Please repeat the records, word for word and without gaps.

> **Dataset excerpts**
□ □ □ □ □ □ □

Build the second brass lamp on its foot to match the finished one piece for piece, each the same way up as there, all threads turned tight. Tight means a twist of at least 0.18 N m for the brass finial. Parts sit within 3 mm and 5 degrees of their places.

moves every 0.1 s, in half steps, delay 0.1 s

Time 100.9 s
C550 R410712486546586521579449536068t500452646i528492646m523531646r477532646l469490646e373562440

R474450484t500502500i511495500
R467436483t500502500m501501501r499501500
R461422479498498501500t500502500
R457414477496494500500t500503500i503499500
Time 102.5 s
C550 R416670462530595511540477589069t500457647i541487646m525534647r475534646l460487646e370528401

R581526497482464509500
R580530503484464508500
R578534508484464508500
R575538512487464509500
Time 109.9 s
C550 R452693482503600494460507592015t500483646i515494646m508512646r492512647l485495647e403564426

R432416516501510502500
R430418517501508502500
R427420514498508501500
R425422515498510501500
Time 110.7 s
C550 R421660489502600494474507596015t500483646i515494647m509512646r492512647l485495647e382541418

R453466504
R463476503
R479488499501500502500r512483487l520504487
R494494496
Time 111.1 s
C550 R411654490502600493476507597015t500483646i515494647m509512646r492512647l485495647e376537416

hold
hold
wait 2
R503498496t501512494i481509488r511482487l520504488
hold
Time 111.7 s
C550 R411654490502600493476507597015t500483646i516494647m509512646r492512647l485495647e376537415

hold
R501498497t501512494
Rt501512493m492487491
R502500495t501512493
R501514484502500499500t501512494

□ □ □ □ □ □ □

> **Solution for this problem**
Build the second brass lamp on its foot to match the finished one piece for piece, each the same way up as there, all threads turned tight. Tight means a twist of at least 0.18 N m for the brass finial. Parts sit within 3 mm and 5 degrees of their places.

moves every 0.1 s, in half steps, delay 0.1 s

Time 100.9 s
C550 R410712486546586521579449536068t500452646i528492646m523531646r477532646l469490646e373562440

R474450484t500502500i511495500
R467436483t500502500m501501501r499501500
R461422479498498501500t500502500
R457414477496494500500t500503500i503499500
Time 102.5 s
C550 R416670462530595511540477589069t500457647i541487646m525534647r475534646l460487646e370528401

R581526497482464509500
R580530503484464508500
R578534508484464508500
R575538512487464509500
Time 109.9 s
C550 R452693482503600494460507592015t500483646i515494646m508512646r492512647l485495647e403564426

R432416516501510502500
R430418517501508502500
R427420514498508501500
R425422515498510501500
Time 110.7 s
C550 R421660489502600494474507596015t500483646i515494647m509512646r492512647l485495647e382541418

R453466504
R463476503
R479488499501500502500r512483487l520504487
R494494496
Time 111.1 s
C550 R411654490502600493476507597015t500483646i515494647m509512646r492512647l485495647e376537416

hold
hold
wait 2
R503498496t501512494i481509488r511482487l520504488
hold
Time 111.7 s
C550 R411654490502600493476507597015t500483646i516494647m509512646r492512647l485495647e376537415

hold
R501498497t501512494
Rt501512493m492487491
R502500495t501512493
R501514484502500499500t501512494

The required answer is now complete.